We designed the framework such that the impact to the database is minimal. Selects can be paused and resumed if needed. This is relevant both for failure recovery and to stop processing if the database reached a bottleneck. We also avoided locks on tables so application writes are not blocked. We use Zookeeper (3) to store progress related to log event processing and chunk selection. We also use Zookeeper for leader election in order to determine the active process while other processes remain idle as passive standbys. We chose Zookeeper because of its maturity, its low latency for reads and writes, its support for linearizable reads (Viotti and Vukoliundefined, 2016) whenever needed 111Linearizable reads in Zookeeper are provided by calling sync(path) before reading data of the path (3)(Kleppmann, 2017)., and its availability for writes if a quorum of nodes is reachable. We have built DBLog with pluggability in mind allowing implementations to be swapped as desired, allowing to replace Zookeeper with another datastore.
The following subsections explain transaction log capture and full state capture in more detail.
3.1. Transaction log capture
The framework requires a database to emit an event for each changed row in commit order.
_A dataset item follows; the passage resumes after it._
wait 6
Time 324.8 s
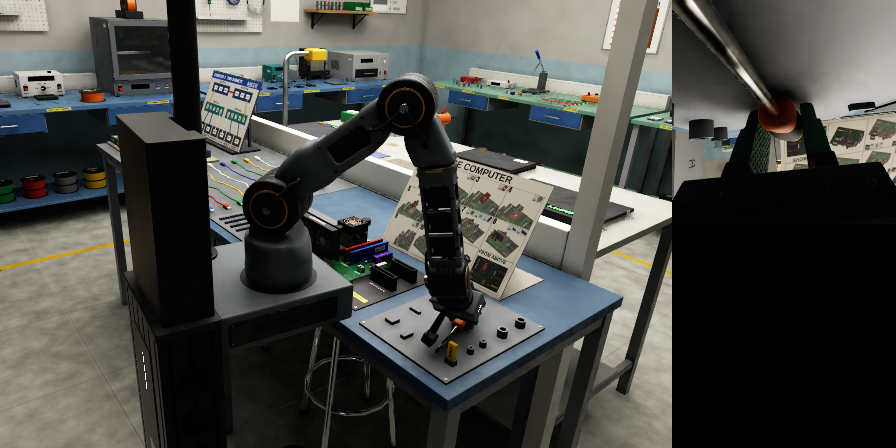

In MySQL and PostgreSQL a replication protocol exists where the database delivers events shortly after commit time to DBLog via a TCP socket. An event can either be of type: create, update, or delete. For our use cases we assume an event to contain all column values from the time when the operation occurred. Although, DBLog can also be used if a subset of columns is captured. For each event we assume a Log-Sequence-Number (LSN) which is the offset of the event on the transaction log and is encoded as an 8-byte monotonically increasing number.
Each event is serialized into the DBLog event format and is appended to an output buffer, which is in-memory and part of the DBLog process. Another thread is then consuming events from the output buffer and sends them to the actual output in-order. The output is a simple interface, allowing to plugin any destination, such as a stream, datastore, or generally any kind of service that has an API.
We also capture schema changes. The nature of schema change capture varies among databases, so that there may be schema change deltas in the log, or the database may include the schema information within each emitted event. The way we approach schema capture in DBlog is not covered in this paper due to space limitations.
3.2. Full state capture
As transaction logs typically have limited retention they can not be used to reconstruct the full source dataset. When attempting to solve this problem, two of the major challenges are to ensure that log processing does not stall and that the order of history is preserved. One existing solution to this problem is to create a copy of each table at the source database and to populate it in chunks, so that the copied rows will appear in the transaction log in the right order. One can then consume transaction log events and receive the latest state of all rows alongside changed rows (Prem Santosh Udaya Shankar, 2016). This solution however consumes write I/O at the source and requires additional disc space. It is possible to prevent occupying additional table space by using vendor specific features, like the MySQL blackhole engine.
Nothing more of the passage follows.